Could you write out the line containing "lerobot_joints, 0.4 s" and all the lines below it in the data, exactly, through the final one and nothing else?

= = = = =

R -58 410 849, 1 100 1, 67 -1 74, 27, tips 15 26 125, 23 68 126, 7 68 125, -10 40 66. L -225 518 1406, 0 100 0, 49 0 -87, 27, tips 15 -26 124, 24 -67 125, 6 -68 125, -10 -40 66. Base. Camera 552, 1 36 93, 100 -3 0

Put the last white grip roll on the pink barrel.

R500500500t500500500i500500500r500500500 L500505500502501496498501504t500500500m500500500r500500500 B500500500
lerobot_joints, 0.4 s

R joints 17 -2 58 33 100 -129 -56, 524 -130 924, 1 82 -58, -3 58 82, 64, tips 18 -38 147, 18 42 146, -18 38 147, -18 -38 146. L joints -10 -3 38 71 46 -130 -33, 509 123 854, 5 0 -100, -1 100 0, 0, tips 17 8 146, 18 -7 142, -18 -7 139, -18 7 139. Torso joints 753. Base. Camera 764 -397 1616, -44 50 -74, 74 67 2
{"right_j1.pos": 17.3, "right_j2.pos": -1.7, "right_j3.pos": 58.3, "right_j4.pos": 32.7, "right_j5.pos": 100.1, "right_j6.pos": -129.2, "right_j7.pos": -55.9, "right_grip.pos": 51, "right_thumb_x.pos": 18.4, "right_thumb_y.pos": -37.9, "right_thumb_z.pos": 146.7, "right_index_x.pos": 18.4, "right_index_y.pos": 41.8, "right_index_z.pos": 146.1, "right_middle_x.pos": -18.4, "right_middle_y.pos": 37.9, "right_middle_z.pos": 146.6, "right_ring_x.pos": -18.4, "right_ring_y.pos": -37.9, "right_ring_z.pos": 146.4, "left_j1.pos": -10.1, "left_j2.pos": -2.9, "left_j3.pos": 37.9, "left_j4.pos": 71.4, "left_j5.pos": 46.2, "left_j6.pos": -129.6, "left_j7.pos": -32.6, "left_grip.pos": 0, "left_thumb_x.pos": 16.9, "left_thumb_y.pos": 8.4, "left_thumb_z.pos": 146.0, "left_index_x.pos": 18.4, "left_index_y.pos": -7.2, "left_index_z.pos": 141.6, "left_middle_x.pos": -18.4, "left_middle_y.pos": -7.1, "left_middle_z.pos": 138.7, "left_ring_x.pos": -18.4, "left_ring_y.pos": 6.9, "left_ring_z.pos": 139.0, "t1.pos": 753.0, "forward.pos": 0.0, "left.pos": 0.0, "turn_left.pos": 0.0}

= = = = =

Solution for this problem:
lerobot_joints, 0.4 s

R joints 17 -2 58 33 100 -129 -56, 524 -130 924, 1 82 -58, -3 58 82, 64, tips 18 -38 147, 18 42 146, -18 38 147, -18 -38 146. L joints -10 -3 38 71 46 -130 -33, 509 123 854, 5 0 -100, -1 100 0, 0, tips 17 8 146, 18 -7 142, -18 -7 139, -18 7 139. Torso joints 753. Base. Camera 764 -397 1616, -44 50 -74, 74 67 2
{"right_j1.pos": 17.3, "right_j2.pos": -1.7, "right_j3.pos": 58.3, "right_j4.pos": 32.7, "right_j5.pos": 100.1, "right_j6.pos": -129.2, "right_j7.pos": -55.9, "right_grip.pos": 51, "right_thumb_x.pos": 18.4, "right_thumb_y.pos": -37.9, "right_thumb_z.pos": 146.7, "right_index_x.pos": 18.4, "right_index_y.pos": 41.8, "right_index_z.pos": 146.1, "right_middle_x.pos": -18.4, "right_middle_y.pos": 37.9, "right_middle_z.pos": 146.6, "right_ring_x.pos": -18.4, "right_ring_y.pos": -37.9, "right_ring_z.pos": 146.4, "left_j1.pos": -10.1, "left_j2.pos": -2.9, "left_j3.pos": 37.9, "left_j4.pos": 71.4, "left_j5.pos": 46.2, "left_j6.pos": -129.6, "left_j7.pos": -32.6, "left_grip.pos": 0, "left_thumb_x.pos": 16.9, "left_thumb_y.pos": 8.4, "left_thumb_z.pos": 146.0, "left_index_x.pos": 18.4, "left_index_y.pos": -7.2, "left_index_z.pos": 141.6, "left_middle_x.pos": -18.4, "left_middle_y.pos": -7.1, "left_middle_z.pos": 138.7, "left_ring_x.pos": -18.4, "left_ring_y.pos": 6.9, "left_ring_z.pos": 139.0, "t1.pos": 753.0, "forward.pos": 0.0, "left.pos": 0.0, "turn_left.pos": 0.0}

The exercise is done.